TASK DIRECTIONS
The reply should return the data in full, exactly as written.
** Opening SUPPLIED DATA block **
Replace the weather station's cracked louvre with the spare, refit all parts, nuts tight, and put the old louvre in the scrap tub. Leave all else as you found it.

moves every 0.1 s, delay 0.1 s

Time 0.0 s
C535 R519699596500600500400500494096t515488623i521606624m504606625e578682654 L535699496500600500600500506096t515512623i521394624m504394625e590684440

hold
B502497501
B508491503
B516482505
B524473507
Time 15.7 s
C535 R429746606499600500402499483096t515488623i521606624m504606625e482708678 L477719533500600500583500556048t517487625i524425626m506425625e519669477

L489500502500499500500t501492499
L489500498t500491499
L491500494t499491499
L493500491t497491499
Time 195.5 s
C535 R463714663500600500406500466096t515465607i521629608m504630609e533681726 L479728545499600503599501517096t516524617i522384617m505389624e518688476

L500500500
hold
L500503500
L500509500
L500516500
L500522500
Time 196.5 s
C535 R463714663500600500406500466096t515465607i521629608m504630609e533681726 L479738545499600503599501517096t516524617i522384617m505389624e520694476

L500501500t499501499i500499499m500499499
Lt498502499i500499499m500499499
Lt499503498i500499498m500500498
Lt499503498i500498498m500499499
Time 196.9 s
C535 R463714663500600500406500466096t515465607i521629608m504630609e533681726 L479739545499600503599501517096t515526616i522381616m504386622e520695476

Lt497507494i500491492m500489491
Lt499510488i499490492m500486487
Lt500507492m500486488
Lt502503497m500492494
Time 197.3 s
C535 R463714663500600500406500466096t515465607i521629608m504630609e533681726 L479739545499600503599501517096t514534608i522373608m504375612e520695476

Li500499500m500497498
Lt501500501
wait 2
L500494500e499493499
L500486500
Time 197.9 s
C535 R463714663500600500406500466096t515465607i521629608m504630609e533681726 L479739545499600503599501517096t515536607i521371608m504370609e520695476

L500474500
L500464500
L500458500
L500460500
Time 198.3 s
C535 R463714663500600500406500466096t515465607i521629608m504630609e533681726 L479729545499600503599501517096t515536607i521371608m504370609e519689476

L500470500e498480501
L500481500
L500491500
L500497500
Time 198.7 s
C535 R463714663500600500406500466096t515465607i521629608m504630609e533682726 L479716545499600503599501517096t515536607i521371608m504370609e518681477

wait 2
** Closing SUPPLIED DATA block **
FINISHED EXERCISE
Replace the weather station's cracked louvre with the spare, refit all parts, nuts tight, and put the old louvre in the scrap tub. Leave all else as you found it.

moves every 0.1 s, delay 0.1 s

Time 0.0 s
C535 R519699596500600500400500494096t515488623i521606624m504606625e578682654 L535699496500600500600500506096t515512623i521394624m504394625e590684440

hold
B502497501
B508491503
B516482505
B524473507
Time 15.7 s
C535 R429746606499600500402499483096t515488623i521606624m504606625e482708678 L477719533500600500583500556048t517487625i524425626m506425625e519669477

L489500502500499500500t501492499
L489500498t500491499
L491500494t499491499
L493500491t497491499
Time 195.5 s
C535 R463714663500600500406500466096t515465607i521629608m504630609e533681726 L479728545499600503599501517096t516524617i522384617m505389624e518688476

L500500500
hold
L500503500
L500509500
L500516500
L500522500
Time 196.5 s
C535 R463714663500600500406500466096t515465607i521629608m504630609e533681726 L479738545499600503599501517096t516524617i522384617m505389624e520694476

L500501500t499501499i500499499m500499499
Lt498502499i500499499m500499499
Lt499503498i500499498m500500498
Lt499503498i500498498m500499499
Time 196.9 s
C535 R463714663500600500406500466096t515465607i521629608m504630609e533681726 L479739545499600503599501517096t515526616i522381616m504386622e520695476

Lt497507494i500491492m500489491
Lt499510488i499490492m500486487
Lt500507492m500486488
Lt502503497m500492494
Time 197.3 s
C535 R463714663500600500406500466096t515465607i521629608m504630609e533681726 L479739545499600503599501517096t514534608i522373608m504375612e520695476

Li500499500m500497498
Lt501500501
wait 2
L500494500e499493499
L500486500
Time 197.9 s
C535 R463714663500600500406500466096t515465607i521629608m504630609e533681726 L479739545499600503599501517096t515536607i521371608m504370609e520695476

L500474500
L500464500
L500458500
L500460500
Time 198.3 s
C535 R463714663500600500406500466096t515465607i521629608m504630609e533681726 L479729545499600503599501517096t515536607i521371608m504370609e519689476

L500470500e498480501
L500481500
L500491500
L500497500
Time 198.7 s
C535 R463714663500600500406500466096t515465607i521629608m504630609e533682726 L479716545499600503599501517096t515536607i521371608m504370609e518681477

wait 2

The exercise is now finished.